Anthony Papagiannis
Thessaloniki, Greece
It is early morning on New Year’s Eve, and as I am about to get up from a good night’s sleep, I remember George.
There were three of us who had graduated together from the same high school class half a century ago and subsequently went into medicine. University admission was the first major milestone in our lives, the one that would define and shape our future. We had celebrated the occasion, along with three other classmates who had gone into engineering, with a sumptuous meal and a generous libation of red wine. We embarked on our studies with the zeal of youth, dreaming about our specialties. Eventually, one of us chose psychiatry (or maybe psychiatry chose him), and I went for internal medicine, later focusing on pulmonology. By the beginning of the third year, George had declared his intent to pursue surgery. “I want to do something more than just palpate abdomens,” he used to say.
It was another New Year’s Eve back in 1976, when the youth choir to which I then belonged set out for a concert tour around Greece. We had a great time and enjoyed the singing and the hospitality provided in several cities. A few days later, we were on our return trip home. It was a long coach ride, and following the New Year abstinence from world affairs, I was engrossed in a days-old newspaper. As I was idly perusing the first page, my eyes caught a grim headline: “Med student collapses and dies at home.” As there had been similar occasions in the past, I looked for the details thinking, “Poor fellow!” when I realized with a nasty jolt that I was reading about George. Apparently, he had died while shaving on the very morning we had started our tour.
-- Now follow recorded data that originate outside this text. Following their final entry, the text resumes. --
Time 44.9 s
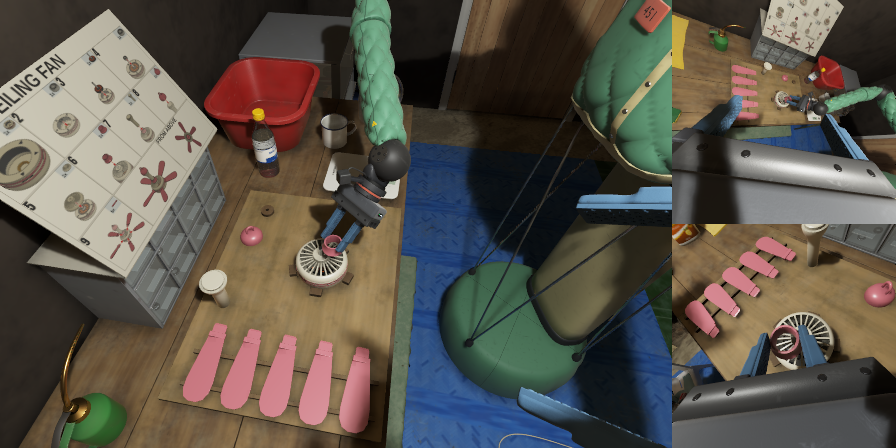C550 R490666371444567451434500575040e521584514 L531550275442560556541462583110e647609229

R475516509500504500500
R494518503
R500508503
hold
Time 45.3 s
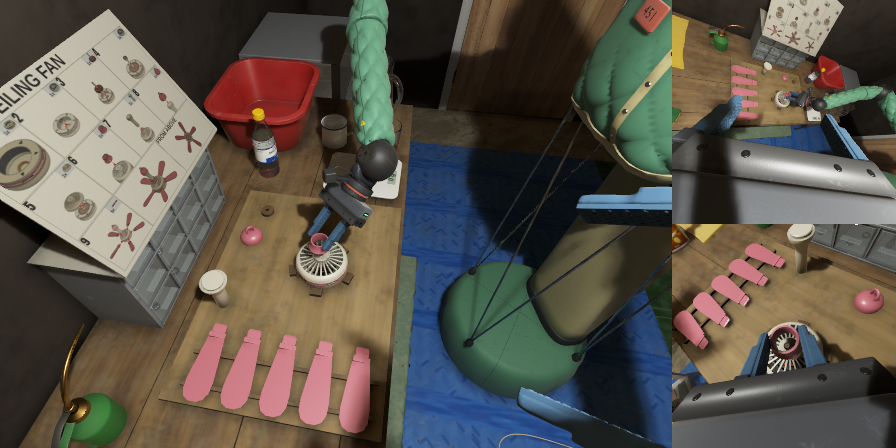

I spent the rest of the trip with a heavy heart. On arriving home, I sought our mutual friend to find out what had happened. “I rang your home and was told you had left, and I did not want to spoil your enjoyment,” he said. Cell phones did not exist in those days, which was a blessing. As I learned, the postmortem had disclosed a previously unknown heart defect that had proved fatal. With the exception of our elderly grandparents, this was our first close brush with the reality of death.
Now, five decades later and approaching retirement—my psychiatrist colleague has already given up his clinical duties for good—I try to imagine what sort of surgeon George would have been. And every New Year’s Eve I wake up remembering his face. May he rest in peace.
ANTHONY PAPAGIANNIS is a practicing pulmonologist in Thessaloniki, Greece. He graduated from the Aristotle University of Thessaloniki Medical School. He trained in Internal Medicine in Greece and subsequently in the United Kingdom, and specialized in Pulmonary Medicine. He holds a postgraduate Diploma in Palliative Medicine from the University of Cardiff, Wales, United Kingdom, and has been postgraduate instructor in palliative medicine in the University of Thessaly, Larissa, Greece. He also edits the journal of the Thessaloniki Medical Association, and blogs regularly.